Addressing Tunisia’s national security council on Tuesday, Saied called for urgent action to halt the flow of sub-Saharan migrants into the country. “The undeclared goal of the successive waves of illegal immigration is to consider Tunisia a purely African country that has no affiliation to the Arab and Islamic nations,” he said, going on to accuse unnamed parties of complicity in a “criminal arrangement made since the beginning of this century to alter the demographic structure of Tunisia”.

Saied’s speech has sparked alarm in a country that prides itself on being welcoming to foreigners.

A public meeting on Wednesday night in Tunis, called in response to the president’s comments, heard testimonies from migrant families being evicted from their homes, children in nurseries being seized by officials and raids on entire neighbourhoods. Many migrants have also reported not venturing outdoors for days for fear of arrest or detention.

Tunisia’s President Kais Saied has been accused of creating ‘an imaginary enemy’ to distract Tunisians from their ‘basic problems’. Photograph: Johanna Geron/Reuters

Outside the meeting, where participants had spilled out into the corridor, Saadia Mosbah, president of the anti-racism association Mnemty, said: “We are Tunisians and the security of Tunisia and its sustainability is our business, too”
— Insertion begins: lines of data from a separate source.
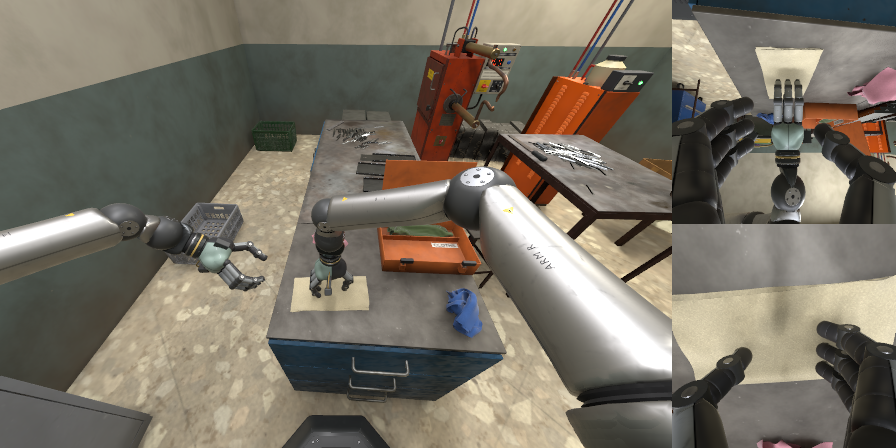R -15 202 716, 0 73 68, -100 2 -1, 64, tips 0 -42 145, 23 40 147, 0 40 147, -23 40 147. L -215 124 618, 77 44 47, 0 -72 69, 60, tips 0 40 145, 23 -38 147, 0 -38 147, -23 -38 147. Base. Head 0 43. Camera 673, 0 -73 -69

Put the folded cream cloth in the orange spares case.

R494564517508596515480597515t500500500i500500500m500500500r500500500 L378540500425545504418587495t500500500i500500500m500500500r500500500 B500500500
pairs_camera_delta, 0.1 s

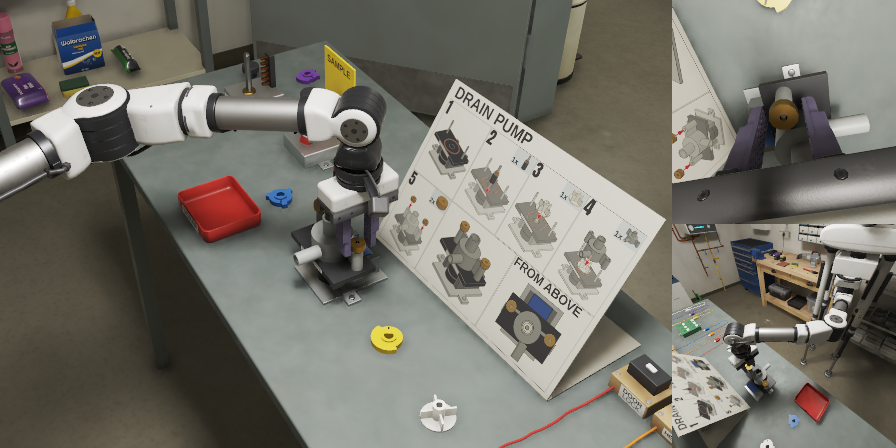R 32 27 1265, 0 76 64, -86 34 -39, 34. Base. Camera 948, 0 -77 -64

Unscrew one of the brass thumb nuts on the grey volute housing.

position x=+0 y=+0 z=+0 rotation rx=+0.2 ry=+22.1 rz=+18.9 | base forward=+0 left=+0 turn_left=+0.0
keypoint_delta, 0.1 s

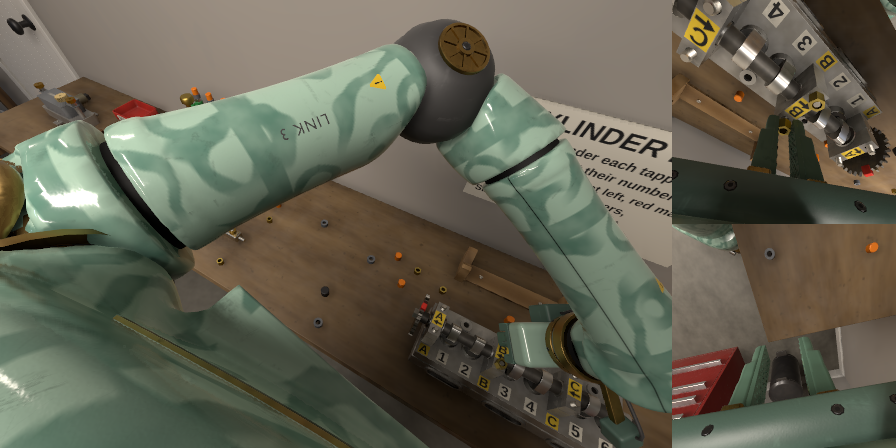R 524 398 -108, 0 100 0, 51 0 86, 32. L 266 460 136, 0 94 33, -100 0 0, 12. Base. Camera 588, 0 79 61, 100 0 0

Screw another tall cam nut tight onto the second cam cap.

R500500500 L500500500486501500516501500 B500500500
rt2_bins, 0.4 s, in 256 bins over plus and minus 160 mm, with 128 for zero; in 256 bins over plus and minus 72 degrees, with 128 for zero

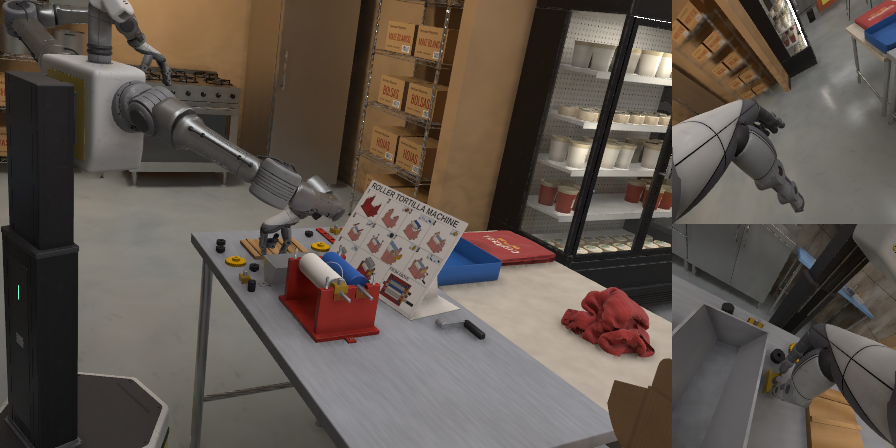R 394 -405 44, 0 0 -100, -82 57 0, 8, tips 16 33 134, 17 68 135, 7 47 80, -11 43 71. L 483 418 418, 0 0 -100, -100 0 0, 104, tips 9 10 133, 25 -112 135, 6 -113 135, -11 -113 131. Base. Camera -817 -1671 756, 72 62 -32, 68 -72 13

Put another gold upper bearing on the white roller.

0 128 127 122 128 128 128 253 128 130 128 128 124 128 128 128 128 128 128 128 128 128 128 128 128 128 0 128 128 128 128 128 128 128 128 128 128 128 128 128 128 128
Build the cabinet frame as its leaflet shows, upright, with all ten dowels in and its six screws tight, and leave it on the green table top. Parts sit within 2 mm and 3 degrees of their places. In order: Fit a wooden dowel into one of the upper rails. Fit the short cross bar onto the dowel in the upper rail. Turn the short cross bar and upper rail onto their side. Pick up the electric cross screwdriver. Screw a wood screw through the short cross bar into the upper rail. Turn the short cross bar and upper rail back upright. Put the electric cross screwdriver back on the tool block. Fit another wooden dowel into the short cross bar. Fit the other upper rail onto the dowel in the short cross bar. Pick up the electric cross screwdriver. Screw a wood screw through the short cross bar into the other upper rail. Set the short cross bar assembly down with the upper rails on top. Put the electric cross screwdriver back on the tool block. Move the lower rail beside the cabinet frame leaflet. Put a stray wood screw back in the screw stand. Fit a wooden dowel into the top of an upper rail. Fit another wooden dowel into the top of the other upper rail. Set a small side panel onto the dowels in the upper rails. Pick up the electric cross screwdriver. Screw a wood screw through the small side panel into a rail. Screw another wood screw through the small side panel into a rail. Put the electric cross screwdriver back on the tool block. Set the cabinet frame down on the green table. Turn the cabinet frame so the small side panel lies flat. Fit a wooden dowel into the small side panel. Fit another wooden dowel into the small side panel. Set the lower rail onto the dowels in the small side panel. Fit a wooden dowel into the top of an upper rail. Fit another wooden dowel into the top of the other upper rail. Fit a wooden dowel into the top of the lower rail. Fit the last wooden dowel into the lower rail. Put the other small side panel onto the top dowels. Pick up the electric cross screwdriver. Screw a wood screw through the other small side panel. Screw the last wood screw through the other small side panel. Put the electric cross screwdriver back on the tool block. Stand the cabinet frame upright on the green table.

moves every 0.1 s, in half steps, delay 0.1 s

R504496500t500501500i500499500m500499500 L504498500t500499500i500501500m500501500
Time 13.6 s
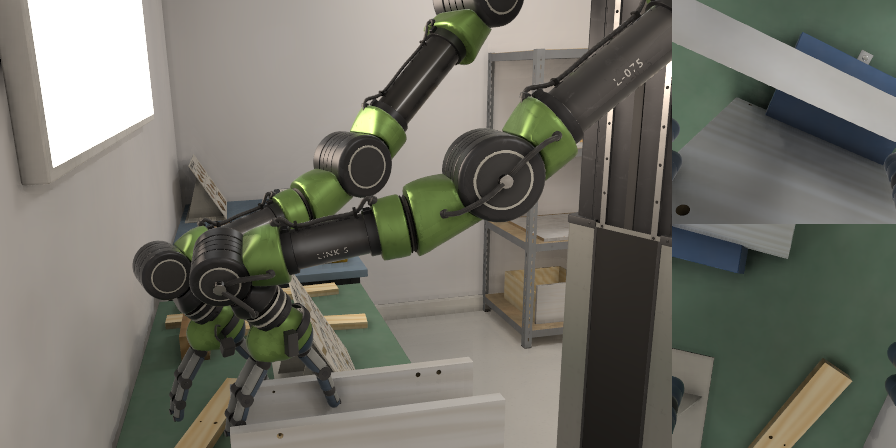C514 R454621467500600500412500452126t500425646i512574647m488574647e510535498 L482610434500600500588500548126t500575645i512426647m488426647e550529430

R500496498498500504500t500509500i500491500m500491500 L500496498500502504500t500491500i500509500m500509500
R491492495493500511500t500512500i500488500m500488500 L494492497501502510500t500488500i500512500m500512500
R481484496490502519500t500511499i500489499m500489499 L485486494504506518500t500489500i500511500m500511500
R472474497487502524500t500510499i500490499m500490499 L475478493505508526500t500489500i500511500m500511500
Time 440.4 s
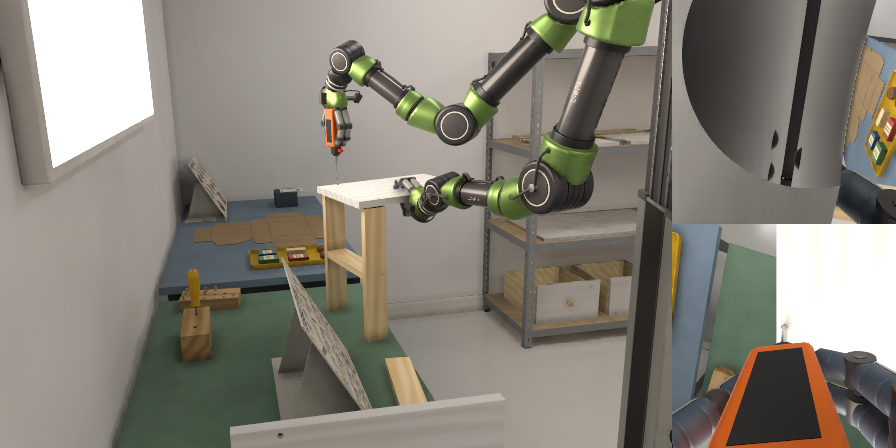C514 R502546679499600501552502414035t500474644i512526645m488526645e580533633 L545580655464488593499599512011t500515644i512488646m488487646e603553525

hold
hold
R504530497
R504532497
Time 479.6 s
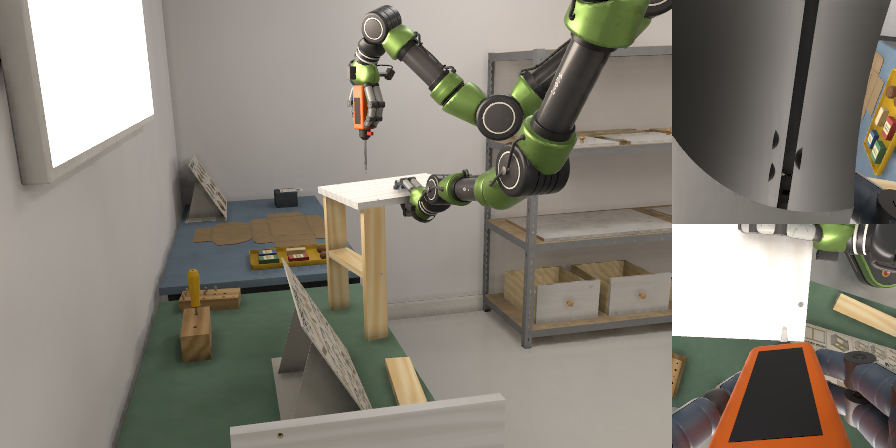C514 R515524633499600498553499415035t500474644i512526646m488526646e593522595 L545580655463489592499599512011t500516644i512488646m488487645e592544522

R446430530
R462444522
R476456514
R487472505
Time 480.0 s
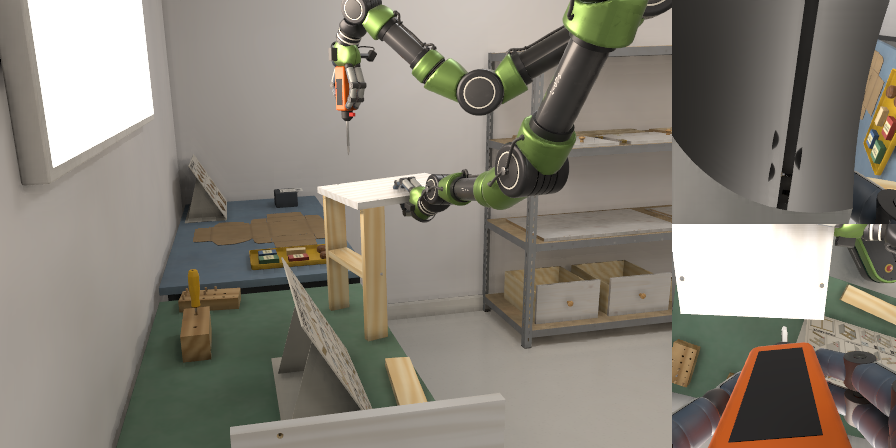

Aesat, Tunisia’s largest union for sub-Saharan students, also issued a statement, calling on members to leave their houses only when necessary and to carry documentation.

The little-known Nationalist party has been campaigning in recent weeks for the authorities to identify and expel undocumented migrants from the country. The message was gaining momentum before being adopted by the president.

Saied’s rhetoric around demographic change has little historical grounding in Tunisia, though it has won him praise from the French far-right politician Éric Zemmour.

“It is a racist approach, just like the campaigns in Europe,” Romdhane Ben Amor, spokesperson for the Tunisian Forum for Economic and Social Rights (FTDES), was reported as saying by Reuters. “The presidential campaign aims to create an imaginary enemy for Tunisians to distract them from their basic problems,” he said.

Tunisia’s vulnerable migrant community is the target for Saied, who has labelled his opponents traitors and terrorists, and on several occasions has accused critics of conspiring to assassinate him.

As well as more than a dozen opponents detained over the past two weeks, police are also reported to have arrested two other critics of the president: the leader of the Republican party and prominent opposition figure Issam Chebbi and Chaima Issa, an activist who took part in the 2011 revolution. Police are searching for a further opponent, Jaouhar Ben M’barek.

Many observers see the president’s campaign as an attempt to distract people from the problems of daily life and the state of the Tunisian economy and to deflect anger from his own role since he suspended the country’s fractious parliament in July 2021.

Many staple foodstuffs, such as coffee, sugar and rice – all subsidised by the government – have largely vanished from supermarkets as the government struggles to pay subsidies. Meanwhile, Saied’s relations with Tunisia’s powerful general trade union, the UGTT – not helped by his deportation of the head of the European Trade Union Confederation, Esther Lynch, who was speaking at one of its rallies – have become strained as the president and his cabinet, who are negotiating a fresh IMF bailout, consider ending energy and food subsidies, which is likely to hit the poorest workers hard.

Despite the government’s increasingly draconian rule, Tunisia’s opposition remains splintered. On 14 January, anniversary of the ousting of President Zine El Abidine Ben Ali during the 2011 revolution, there were also protests against Saied’s rule in the centre of the capital, Tunis, and its outskirts.